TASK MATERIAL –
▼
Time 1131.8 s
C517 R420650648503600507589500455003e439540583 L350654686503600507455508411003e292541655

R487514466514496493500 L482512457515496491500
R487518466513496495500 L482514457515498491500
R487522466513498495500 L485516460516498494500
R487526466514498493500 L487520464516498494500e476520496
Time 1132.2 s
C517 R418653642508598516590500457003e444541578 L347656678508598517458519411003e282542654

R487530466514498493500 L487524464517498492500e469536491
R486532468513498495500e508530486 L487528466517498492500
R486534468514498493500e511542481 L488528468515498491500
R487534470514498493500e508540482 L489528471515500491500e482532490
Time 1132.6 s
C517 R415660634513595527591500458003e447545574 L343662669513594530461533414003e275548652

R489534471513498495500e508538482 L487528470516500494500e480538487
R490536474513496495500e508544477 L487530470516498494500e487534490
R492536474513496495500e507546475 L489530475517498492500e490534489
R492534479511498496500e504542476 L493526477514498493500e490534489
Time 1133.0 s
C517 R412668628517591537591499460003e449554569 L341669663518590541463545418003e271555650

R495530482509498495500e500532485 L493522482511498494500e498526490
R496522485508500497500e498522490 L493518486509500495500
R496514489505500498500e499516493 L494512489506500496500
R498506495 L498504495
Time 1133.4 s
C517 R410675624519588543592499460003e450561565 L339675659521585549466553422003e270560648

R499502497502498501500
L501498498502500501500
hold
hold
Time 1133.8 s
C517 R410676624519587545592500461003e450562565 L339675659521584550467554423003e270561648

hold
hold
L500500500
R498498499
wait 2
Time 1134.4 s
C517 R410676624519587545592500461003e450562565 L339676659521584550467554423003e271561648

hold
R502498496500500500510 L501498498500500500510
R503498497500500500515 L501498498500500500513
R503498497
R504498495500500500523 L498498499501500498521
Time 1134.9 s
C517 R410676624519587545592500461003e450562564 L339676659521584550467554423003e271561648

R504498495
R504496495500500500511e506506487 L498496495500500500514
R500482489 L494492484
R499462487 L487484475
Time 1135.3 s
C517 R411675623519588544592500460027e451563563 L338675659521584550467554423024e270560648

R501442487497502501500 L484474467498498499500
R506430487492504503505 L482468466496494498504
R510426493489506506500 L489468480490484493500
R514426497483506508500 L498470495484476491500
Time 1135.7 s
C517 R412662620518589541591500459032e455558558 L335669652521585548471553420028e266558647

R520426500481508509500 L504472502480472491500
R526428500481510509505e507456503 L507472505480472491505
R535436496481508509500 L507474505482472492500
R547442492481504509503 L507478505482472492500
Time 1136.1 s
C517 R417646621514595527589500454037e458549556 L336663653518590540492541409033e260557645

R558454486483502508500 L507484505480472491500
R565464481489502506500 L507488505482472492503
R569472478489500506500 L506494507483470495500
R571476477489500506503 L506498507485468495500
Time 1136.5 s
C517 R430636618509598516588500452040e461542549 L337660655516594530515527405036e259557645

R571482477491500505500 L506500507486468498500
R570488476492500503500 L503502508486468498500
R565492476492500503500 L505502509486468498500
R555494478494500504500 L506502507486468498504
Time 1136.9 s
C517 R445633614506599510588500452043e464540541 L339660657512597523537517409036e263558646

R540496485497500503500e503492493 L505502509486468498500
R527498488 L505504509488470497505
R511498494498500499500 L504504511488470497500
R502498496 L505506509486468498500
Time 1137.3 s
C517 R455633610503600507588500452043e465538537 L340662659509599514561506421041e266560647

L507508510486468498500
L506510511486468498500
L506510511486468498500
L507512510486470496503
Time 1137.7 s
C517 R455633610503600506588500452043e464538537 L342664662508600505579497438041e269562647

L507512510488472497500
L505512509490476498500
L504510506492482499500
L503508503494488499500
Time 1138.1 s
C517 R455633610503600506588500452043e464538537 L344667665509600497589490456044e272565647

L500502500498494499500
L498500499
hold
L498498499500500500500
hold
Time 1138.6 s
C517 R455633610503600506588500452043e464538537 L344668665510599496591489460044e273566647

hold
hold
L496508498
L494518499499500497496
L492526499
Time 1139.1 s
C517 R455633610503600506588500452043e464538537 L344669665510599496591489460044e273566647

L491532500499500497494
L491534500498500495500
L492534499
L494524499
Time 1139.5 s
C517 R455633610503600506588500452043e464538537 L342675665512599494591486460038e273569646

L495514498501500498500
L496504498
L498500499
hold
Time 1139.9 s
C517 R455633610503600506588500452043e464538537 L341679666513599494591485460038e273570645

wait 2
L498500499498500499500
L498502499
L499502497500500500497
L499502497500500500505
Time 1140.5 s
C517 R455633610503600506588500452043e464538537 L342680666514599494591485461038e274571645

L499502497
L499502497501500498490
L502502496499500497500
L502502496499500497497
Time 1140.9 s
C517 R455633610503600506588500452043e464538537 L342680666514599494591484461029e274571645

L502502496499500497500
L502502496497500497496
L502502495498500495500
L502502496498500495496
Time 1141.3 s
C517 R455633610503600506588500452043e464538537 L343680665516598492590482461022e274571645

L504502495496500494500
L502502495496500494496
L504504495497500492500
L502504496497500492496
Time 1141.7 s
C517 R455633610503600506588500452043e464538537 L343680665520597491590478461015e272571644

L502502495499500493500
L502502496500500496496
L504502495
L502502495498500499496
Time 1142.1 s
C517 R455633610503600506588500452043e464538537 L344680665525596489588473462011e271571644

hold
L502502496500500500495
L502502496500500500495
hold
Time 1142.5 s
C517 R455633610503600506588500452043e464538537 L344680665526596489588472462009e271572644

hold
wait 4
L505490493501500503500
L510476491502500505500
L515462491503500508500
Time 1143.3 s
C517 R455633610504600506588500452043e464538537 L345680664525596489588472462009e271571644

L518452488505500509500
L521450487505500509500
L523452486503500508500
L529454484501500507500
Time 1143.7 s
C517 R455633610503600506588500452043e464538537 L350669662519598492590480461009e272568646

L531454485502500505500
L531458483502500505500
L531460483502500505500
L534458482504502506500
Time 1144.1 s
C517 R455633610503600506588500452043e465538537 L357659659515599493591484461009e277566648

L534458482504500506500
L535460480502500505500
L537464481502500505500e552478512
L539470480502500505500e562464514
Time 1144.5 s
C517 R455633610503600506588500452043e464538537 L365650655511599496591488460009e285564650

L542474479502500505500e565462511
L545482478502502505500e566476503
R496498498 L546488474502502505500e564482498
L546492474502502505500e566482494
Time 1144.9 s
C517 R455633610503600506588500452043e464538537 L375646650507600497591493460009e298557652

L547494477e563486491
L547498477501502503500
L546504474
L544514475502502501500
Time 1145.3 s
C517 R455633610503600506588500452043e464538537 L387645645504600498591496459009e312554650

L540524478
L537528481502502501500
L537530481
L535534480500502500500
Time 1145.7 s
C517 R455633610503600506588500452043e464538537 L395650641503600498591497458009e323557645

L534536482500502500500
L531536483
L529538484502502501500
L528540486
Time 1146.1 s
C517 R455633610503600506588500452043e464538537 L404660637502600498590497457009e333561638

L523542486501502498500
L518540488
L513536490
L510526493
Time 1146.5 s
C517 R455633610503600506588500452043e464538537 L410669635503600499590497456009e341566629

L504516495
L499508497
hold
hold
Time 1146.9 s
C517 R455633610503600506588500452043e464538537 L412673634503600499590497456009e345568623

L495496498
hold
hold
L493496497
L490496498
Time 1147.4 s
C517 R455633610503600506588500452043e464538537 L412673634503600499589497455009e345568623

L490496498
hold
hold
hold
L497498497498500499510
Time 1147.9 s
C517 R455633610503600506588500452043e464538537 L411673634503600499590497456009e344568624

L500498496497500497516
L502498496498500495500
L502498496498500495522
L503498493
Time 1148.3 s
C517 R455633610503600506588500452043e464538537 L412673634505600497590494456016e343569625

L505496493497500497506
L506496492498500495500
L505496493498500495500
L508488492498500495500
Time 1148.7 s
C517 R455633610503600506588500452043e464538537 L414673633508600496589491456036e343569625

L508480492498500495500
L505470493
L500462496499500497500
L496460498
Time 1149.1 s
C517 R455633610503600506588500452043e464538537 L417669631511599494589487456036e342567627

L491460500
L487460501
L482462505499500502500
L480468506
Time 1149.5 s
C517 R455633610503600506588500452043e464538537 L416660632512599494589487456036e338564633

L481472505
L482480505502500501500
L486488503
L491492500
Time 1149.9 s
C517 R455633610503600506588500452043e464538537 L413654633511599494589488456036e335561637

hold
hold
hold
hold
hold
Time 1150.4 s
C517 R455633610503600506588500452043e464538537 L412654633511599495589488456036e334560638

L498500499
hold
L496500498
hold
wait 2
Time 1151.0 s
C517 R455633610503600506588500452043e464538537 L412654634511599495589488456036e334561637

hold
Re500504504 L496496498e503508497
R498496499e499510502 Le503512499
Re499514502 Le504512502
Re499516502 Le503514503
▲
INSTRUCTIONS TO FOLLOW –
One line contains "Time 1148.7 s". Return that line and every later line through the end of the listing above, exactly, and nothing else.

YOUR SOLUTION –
Time 1148.7 s
C517 R455633610503600506588500452043e464538537 L414673633508600496589491456036e343569625

L508480492498500495500
L505470493
L500462496499500497500
L496460498
Time 1149.1 s
C517 R455633610503600506588500452043e464538537 L417669631511599494589487456036e342567627

L491460500
L487460501
L482462505499500502500
L480468506
Time 1149.5 s
C517 R455633610503600506588500452043e464538537 L416660632512599494589487456036e338564633

L481472505
L482480505502500501500
L486488503
L491492500
Time 1149.9 s
C517 R455633610503600506588500452043e464538537 L413654633511599494589488456036e335561637

hold
hold
hold
hold
hold
Time 1150.4 s
C517 R455633610503600506588500452043e464538537 L412654633511599495589488456036e334560638

L498500499
hold
L496500498
hold
wait 2
Time 1151.0 s
C517 R455633610503600506588500452043e464538537 L412654634511599495589488456036e334561637

hold
Re500504504 L496496498e503508497
R498496499e499510502 Le503512499
Re499514502 Le504512502
Re499516502 Le503514503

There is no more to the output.